I'm not trying to say what Slackware should or shouldn't package, but if stability is your priority, you might want to "downgrade" to 16.0.<something>.
The ESR version seems like a significant step backwards as I've used it. I'm going to watch and see if it's chewing up a lot of memory. When I've been running it all day it seems to get progressively slower.
The problem is oxygen-gtk is a theme that is inherently bug prone. The bug is not in Firefox but oxygen-gtk.
Oxygen-gtk causes many other subtle issues and I personally think it shouldn't be included in Slackware, or shouldn't be considered more important than key pieces of software when it has a bug, which it will almost certainly have plenty of.
Oxygen-gtk is not conformant to gtk theme standards, it uses various methods that are not really supported to try to get closer in appearance to oxygen than a conformant theme could.
For example this bug report might be related to this problem
Notice the developer doesn't want to try and figure out if there is a bug in glib which his theme is dependent on, and which a good upstream would try. He then says
"Oxygen-GTK, unfortunately, has many such invalid assumptions (but we might not know of their invalidity), which it has to do in order to implement the features we need. It's just a matter of complexity of features we put into it."
This is the politic way of saying, we use undocumented and unsupported "features" to create our theme, if we report this "bug" in glib, it will go nowhere because we aren't using gtk themes properly.
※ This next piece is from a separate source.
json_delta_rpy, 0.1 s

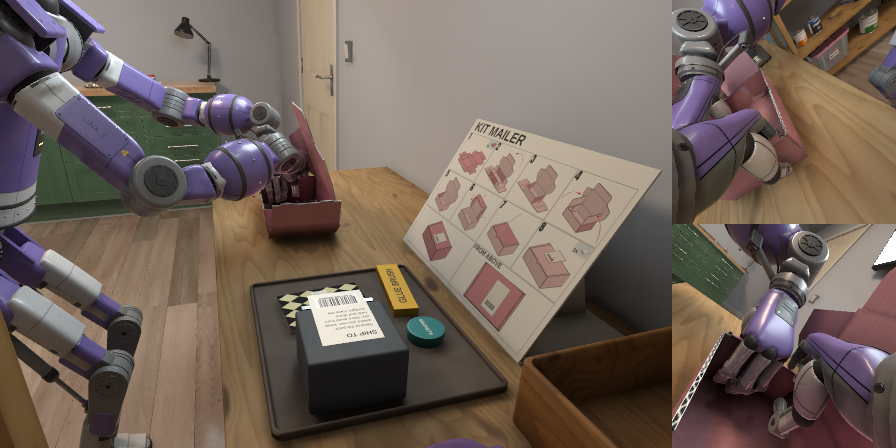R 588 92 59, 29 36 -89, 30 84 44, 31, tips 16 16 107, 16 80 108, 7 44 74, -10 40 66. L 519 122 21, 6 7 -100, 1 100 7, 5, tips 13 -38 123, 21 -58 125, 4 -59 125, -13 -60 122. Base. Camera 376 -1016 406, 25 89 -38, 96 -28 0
I used oxygen-gtk in xfce in Slackware14 initially because I like some aspects of oxygen, and this theme I liked even better than Oxygen, this was my first time to use it, I never bothered with it when I used KDE or xfce in Arch. I had some weird an not very reproducible glitches that I blamed on Slackware, but then I changed my theme because I got bored, and had no such problems, then went back to oxygen-gtk and again had subtle issues.
I personally think oxygen-gtk shouldn't be included in Slackware, and should be in extras or a simple Slackbuild. I think it is very bad idea to downgrade one of the more popular and important pieces of software to a version older than Slackware 14 shipped with because we don't want to delete a stupid theme, especially a theme that is inherently buggy because it is non-conformant to the themeing rules.
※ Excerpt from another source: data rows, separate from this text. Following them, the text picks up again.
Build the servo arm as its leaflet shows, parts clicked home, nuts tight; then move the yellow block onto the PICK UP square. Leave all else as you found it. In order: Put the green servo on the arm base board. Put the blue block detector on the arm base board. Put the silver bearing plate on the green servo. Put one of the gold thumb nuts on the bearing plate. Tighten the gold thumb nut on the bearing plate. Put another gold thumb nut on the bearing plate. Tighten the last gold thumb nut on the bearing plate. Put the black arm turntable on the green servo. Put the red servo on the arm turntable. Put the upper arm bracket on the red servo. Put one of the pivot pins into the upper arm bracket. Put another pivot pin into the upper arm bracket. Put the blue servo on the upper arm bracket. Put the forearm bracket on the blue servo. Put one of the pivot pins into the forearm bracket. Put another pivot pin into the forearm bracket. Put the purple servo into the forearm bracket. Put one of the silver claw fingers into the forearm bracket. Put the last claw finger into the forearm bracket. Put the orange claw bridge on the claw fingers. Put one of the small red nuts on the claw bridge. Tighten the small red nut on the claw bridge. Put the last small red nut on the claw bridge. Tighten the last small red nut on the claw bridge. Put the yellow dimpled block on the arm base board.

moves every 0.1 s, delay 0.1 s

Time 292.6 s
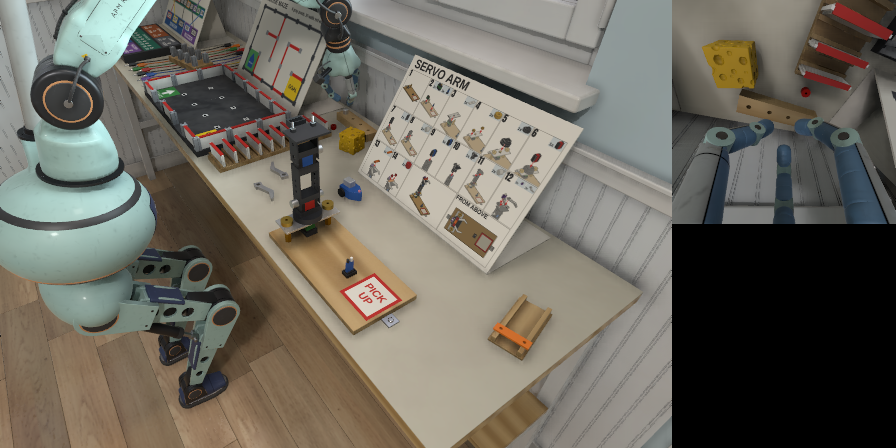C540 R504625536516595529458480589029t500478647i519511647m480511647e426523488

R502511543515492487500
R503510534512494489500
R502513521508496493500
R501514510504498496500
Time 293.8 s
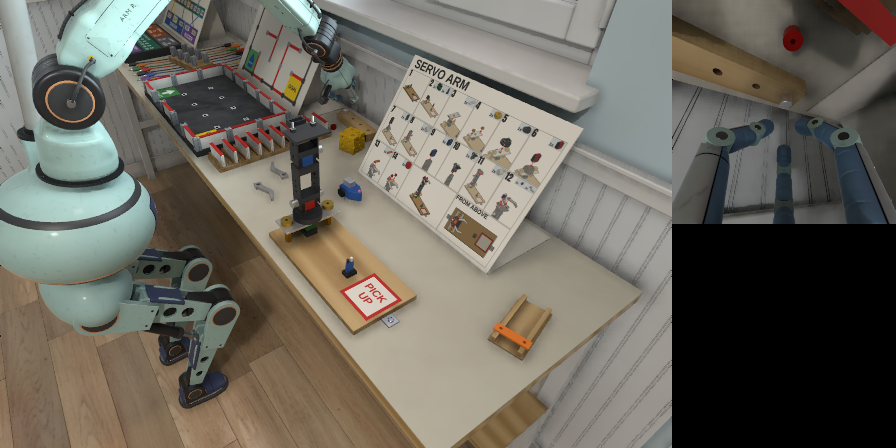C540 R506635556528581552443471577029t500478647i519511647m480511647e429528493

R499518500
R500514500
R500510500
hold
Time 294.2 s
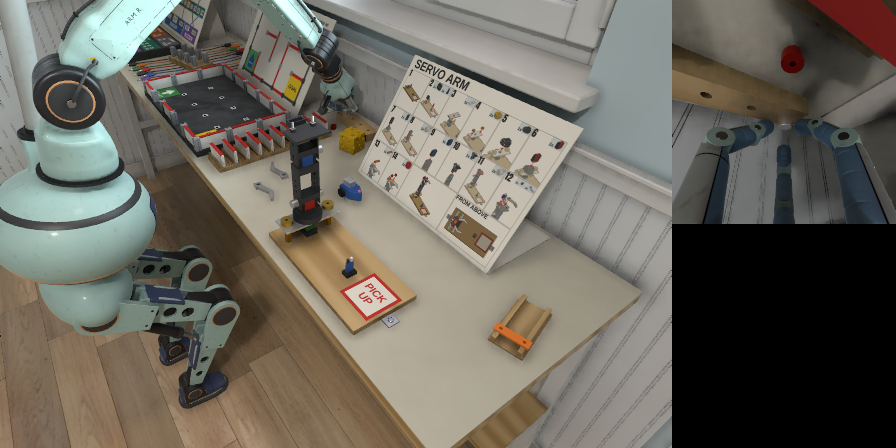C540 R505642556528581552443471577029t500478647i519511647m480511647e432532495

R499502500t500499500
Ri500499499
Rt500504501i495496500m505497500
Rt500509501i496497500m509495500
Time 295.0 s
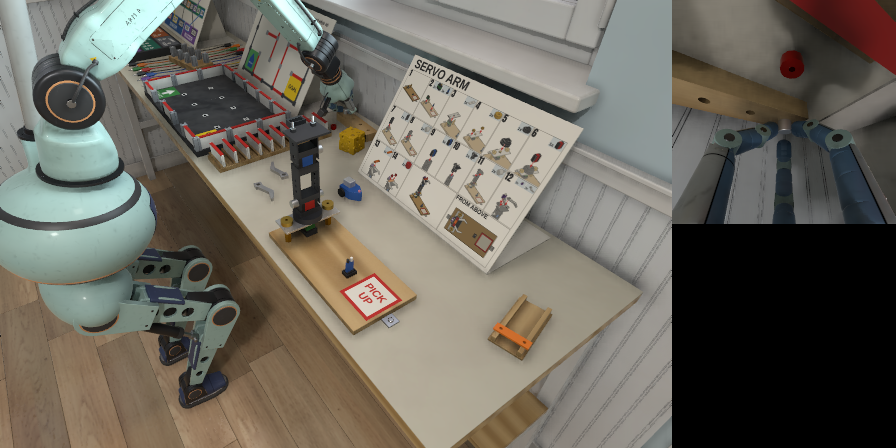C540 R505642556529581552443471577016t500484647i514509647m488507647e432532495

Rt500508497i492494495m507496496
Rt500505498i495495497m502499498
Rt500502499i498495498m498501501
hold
Some people want the ESR version of Firefox, that seems a separate issue, as I'm sure just as many of us want the latest release. I think it would be nice for both to somehow be available.
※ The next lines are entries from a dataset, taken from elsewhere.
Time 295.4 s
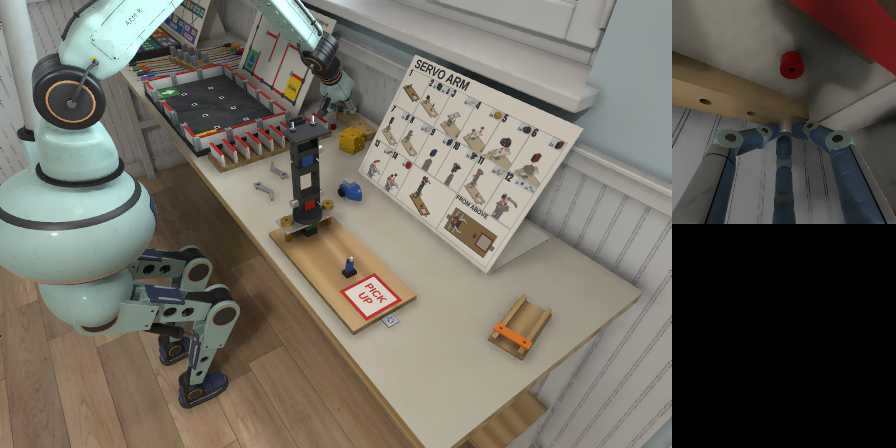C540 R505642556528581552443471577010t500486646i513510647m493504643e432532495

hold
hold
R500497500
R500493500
Again, I think that the "rapid release" model just doesn't fit with Slackware. It would fit with Fedora or Ubuntu. Updating versions so often pretty much guarantees breakage and not only in add-ons. I couldn't handle it, so I will continue to use ESR no matter what Slackware uses.
I've had FF 22 crash several times on Slackware-current (32 bit) while using XFce. I'm going to evaluate a few other browsers for the time being. Opera is running well so far.
ESR has been working ok for me, apart from a few add ons not working correctly with this version. I would prefer to be running 22.0, but can survive with ESR until SW 14.1 comes out.
I tried to make the jump over to seamonkey again, because that has been updated to the latest version correctly, but the Lightning plugin doesn't work with seamonkey-mail for some reason. Bloody plugin version numbering..
I tried to make the jump over to seamonkey again, because that has been updated to the latest version correctly, but the Lightning plugin doesn't work with seamonkey-mail for some reason. Bloody plugin version numbering..
Running Firefox ESR on all my machines as well as on my client's desktops and workstations. So far, not a single crash report. Works perfectly.
No problems on my machine either and I do like the idea of sticking with the ESR as it seems more in line with the Slackware philosophy. Like I said earlier it seems a tad slower than FF21 but stability is more important to me anyway.
No problems with 22 at all. For me it wouldn't matter if Slackware comes with the current version or ESR, since one or the other will always be available from SBo.